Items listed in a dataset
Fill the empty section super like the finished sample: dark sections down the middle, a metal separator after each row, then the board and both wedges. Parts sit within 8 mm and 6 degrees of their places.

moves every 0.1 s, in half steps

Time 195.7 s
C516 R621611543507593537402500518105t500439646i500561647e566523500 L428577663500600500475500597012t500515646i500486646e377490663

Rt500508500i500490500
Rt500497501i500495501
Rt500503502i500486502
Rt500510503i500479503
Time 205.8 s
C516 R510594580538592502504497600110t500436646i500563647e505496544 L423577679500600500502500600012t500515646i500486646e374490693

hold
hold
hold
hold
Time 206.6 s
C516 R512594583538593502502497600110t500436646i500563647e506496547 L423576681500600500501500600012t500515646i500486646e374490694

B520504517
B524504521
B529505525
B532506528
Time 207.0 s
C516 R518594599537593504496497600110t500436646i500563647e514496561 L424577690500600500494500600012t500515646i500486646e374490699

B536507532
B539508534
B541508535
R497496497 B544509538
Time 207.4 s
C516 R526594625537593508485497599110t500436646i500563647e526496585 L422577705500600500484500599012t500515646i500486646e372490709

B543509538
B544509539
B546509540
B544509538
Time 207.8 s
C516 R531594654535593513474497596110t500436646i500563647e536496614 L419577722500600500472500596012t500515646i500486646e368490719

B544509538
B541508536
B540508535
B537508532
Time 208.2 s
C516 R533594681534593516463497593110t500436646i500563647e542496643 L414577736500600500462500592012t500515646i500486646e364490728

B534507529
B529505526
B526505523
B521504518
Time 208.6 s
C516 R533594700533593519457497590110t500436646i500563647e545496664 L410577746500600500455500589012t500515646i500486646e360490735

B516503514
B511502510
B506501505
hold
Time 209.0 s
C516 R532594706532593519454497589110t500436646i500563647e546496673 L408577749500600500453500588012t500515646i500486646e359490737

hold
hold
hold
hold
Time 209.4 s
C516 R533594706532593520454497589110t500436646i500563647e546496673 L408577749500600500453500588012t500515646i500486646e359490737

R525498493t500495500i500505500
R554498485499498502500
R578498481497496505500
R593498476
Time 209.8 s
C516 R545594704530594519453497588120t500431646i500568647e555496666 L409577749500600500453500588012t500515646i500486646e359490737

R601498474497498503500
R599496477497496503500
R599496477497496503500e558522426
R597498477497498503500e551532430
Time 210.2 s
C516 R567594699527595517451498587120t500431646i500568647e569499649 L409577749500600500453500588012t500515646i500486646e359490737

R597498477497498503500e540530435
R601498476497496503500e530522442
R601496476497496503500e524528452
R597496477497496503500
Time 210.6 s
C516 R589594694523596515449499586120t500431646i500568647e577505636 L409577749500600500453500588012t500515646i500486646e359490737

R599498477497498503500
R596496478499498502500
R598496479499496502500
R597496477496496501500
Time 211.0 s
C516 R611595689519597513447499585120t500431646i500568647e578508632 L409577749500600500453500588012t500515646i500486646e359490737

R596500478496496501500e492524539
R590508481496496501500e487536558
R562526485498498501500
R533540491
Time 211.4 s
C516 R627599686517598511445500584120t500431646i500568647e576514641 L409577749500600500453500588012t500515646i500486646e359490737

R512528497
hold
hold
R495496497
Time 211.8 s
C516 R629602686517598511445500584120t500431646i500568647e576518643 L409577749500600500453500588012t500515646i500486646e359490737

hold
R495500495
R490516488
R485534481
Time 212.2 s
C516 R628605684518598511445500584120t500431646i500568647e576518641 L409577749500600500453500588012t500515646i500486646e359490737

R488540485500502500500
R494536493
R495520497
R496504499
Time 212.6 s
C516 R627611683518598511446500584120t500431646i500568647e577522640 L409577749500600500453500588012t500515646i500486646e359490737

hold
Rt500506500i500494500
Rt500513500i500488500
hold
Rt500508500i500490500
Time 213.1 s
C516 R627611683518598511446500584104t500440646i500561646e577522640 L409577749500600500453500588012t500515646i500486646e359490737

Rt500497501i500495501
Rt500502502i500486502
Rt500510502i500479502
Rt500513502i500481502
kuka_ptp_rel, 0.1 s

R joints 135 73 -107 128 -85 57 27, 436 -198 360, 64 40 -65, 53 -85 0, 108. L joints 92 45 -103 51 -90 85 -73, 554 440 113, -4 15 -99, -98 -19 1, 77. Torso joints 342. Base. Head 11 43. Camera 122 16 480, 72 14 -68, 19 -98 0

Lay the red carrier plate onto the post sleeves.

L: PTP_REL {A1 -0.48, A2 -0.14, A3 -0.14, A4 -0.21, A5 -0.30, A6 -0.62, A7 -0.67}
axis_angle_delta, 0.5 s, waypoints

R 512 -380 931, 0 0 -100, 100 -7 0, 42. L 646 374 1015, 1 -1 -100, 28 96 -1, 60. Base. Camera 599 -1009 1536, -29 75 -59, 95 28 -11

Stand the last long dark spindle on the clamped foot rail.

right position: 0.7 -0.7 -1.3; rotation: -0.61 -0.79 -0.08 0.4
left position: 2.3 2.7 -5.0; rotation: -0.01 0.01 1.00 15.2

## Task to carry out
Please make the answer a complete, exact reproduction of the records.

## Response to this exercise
Fill the empty section super like the finished sample: dark sections down the middle, a metal separator after each row, then the board and both wedges. Parts sit within 8 mm and 6 degrees of their places.

moves every 0.1 s, in half steps

Time 195.7 s
C516 R621611543507593537402500518105t500439646i500561647e566523500 L428577663500600500475500597012t500515646i500486646e377490663

Rt500508500i500490500
Rt500497501i500495501
Rt500503502i500486502
Rt500510503i500479503
Time 205.8 s
C516 R510594580538592502504497600110t500436646i500563647e505496544 L423577679500600500502500600012t500515646i500486646e374490693

hold
hold
hold
hold
Time 206.6 s
C516 R512594583538593502502497600110t500436646i500563647e506496547 L423576681500600500501500600012t500515646i500486646e374490694

B520504517
B524504521
B529505525
B532506528
Time 207.0 s
C516 R518594599537593504496497600110t500436646i500563647e514496561 L424577690500600500494500600012t500515646i500486646e374490699

B536507532
B539508534
B541508535
R497496497 B544509538
Time 207.4 s
C516 R526594625537593508485497599110t500436646i500563647e526496585 L422577705500600500484500599012t500515646i500486646e372490709

B543509538
B544509539
B546509540
B544509538
Time 207.8 s
C516 R531594654535593513474497596110t500436646i500563647e536496614 L419577722500600500472500596012t500515646i500486646e368490719

B544509538
B541508536
B540508535
B537508532
Time 208.2 s
C516 R533594681534593516463497593110t500436646i500563647e542496643 L414577736500600500462500592012t500515646i500486646e364490728

B534507529
B529505526
B526505523
B521504518
Time 208.6 s
C516 R533594700533593519457497590110t500436646i500563647e545496664 L410577746500600500455500589012t500515646i500486646e360490735

B516503514
B511502510
B506501505
hold
Time 209.0 s
C516 R532594706532593519454497589110t500436646i500563647e546496673 L408577749500600500453500588012t500515646i500486646e359490737

hold
hold
hold
hold
Time 209.4 s
C516 R533594706532593520454497589110t500436646i500563647e546496673 L408577749500600500453500588012t500515646i500486646e359490737

R525498493t500495500i500505500
R554498485499498502500
R578498481497496505500
R593498476
Time 209.8 s
C516 R545594704530594519453497588120t500431646i500568647e555496666 L409577749500600500453500588012t500515646i500486646e359490737

R601498474497498503500
R599496477497496503500
R599496477497496503500e558522426
R597498477497498503500e551532430
Time 210.2 s
C516 R567594699527595517451498587120t500431646i500568647e569499649 L409577749500600500453500588012t500515646i500486646e359490737

R597498477497498503500e540530435
R601498476497496503500e530522442
R601496476497496503500e524528452
R597496477497496503500
Time 210.6 s
C516 R589594694523596515449499586120t500431646i500568647e577505636 L409577749500600500453500588012t500515646i500486646e359490737

R599498477497498503500
R596496478499498502500
R598496479499496502500
R597496477496496501500
Time 211.0 s
C516 R611595689519597513447499585120t500431646i500568647e578508632 L409577749500600500453500588012t500515646i500486646e359490737

R596500478496496501500e492524539
R590508481496496501500e487536558
R562526485498498501500
R533540491
Time 211.4 s
C516 R627599686517598511445500584120t500431646i500568647e576514641 L409577749500600500453500588012t500515646i500486646e359490737

R512528497
hold
hold
R495496497
Time 211.8 s
C516 R629602686517598511445500584120t500431646i500568647e576518643 L409577749500600500453500588012t500515646i500486646e359490737

hold
R495500495
R490516488
R485534481
Time 212.2 s
C516 R628605684518598511445500584120t500431646i500568647e576518641 L409577749500600500453500588012t500515646i500486646e359490737

R488540485500502500500
R494536493
R495520497
R496504499
Time 212.6 s
C516 R627611683518598511446500584120t500431646i500568647e577522640 L409577749500600500453500588012t500515646i500486646e359490737

hold
Rt500506500i500494500
Rt500513500i500488500
hold
Rt500508500i500490500
Time 213.1 s
C516 R627611683518598511446500584104t500440646i500561646e577522640 L409577749500600500453500588012t500515646i500486646e359490737

Rt500497501i500495501
Rt500502502i500486502
Rt500510502i500479502
Rt500513502i500481502
kuka_ptp_rel, 0.1 s

R joints 135 73 -107 128 -85 57 27, 436 -198 360, 64 40 -65, 53 -85 0, 108. L joints 92 45 -103 51 -90 85 -73, 554 440 113, -4 15 -99, -98 -19 1, 77. Torso joints 342. Base. Head 11 43. Camera 122 16 480, 72 14 -68, 19 -98 0

Lay the red carrier plate onto the post sleeves.

L: PTP_REL {A1 -0.48, A2 -0.14, A3 -0.14, A4 -0.21, A5 -0.30, A6 -0.62, A7 -0.67}
axis_angle_delta, 0.5 s, waypoints

R 512 -380 931, 0 0 -100, 100 -7 0, 42. L 646 374 1015, 1 -1 -100, 28 96 -1, 60. Base. Camera 599 -1009 1536, -29 75 -59, 95 28 -11

Stand the last long dark spindle on the clamped foot rail.

right position: 0.7 -0.7 -1.3; rotation: -0.61 -0.79 -0.08 0.4
left position: 2.3 2.7 -5.0; rotation: -0.01 0.01 1.00 15.2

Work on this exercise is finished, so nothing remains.